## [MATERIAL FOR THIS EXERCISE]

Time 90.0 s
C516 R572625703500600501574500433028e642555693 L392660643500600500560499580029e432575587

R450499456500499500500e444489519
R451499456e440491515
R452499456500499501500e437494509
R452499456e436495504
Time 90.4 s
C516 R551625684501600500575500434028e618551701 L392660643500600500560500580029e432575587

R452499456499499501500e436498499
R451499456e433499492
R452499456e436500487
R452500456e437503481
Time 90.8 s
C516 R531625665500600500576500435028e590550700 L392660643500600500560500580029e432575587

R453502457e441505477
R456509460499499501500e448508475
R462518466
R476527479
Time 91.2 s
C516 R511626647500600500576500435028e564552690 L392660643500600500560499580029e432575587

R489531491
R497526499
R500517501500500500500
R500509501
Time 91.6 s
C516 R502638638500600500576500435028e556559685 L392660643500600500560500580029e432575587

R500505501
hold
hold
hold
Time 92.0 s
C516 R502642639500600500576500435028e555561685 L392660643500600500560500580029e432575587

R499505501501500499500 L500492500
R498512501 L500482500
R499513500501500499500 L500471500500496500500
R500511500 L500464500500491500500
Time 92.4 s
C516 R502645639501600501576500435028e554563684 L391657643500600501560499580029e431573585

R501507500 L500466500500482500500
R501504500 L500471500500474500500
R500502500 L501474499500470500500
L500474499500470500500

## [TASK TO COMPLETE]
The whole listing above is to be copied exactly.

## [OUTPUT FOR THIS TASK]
Time 90.0 s
C516 R572625703500600501574500433028e642555693 L392660643500600500560499580029e432575587

R450499456500499500500e444489519
R451499456e440491515
R452499456500499501500e437494509
R452499456e436495504
Time 90.4 s
C516 R551625684501600500575500434028e618551701 L392660643500600500560500580029e432575587

R452499456499499501500e436498499
R451499456e433499492
R452499456e436500487
R452500456e437503481
Time 90.8 s
C516 R531625665500600500576500435028e590550700 L392660643500600500560500580029e432575587

R453502457e441505477
R456509460499499501500e448508475
R462518466
R476527479
Time 91.2 s
C516 R511626647500600500576500435028e564552690 L392660643500600500560499580029e432575587

R489531491
R497526499
R500517501500500500500
R500509501
Time 91.6 s
C516 R502638638500600500576500435028e556559685 L392660643500600500560500580029e432575587

R500505501
hold
hold
hold
Time 92.0 s
C516 R502642639500600500576500435028e555561685 L392660643500600500560500580029e432575587

R499505501501500499500 L500492500
R498512501 L500482500
R499513500501500499500 L500471500500496500500
R500511500 L500464500500491500500
Time 92.4 s
C516 R502645639501600501576500435028e554563684 L391657643500600501560499580029e431573585

R501507500 L500466500500482500500
R501504500 L500471500500474500500
R500502500 L501474499500470500500
L500474499500470500500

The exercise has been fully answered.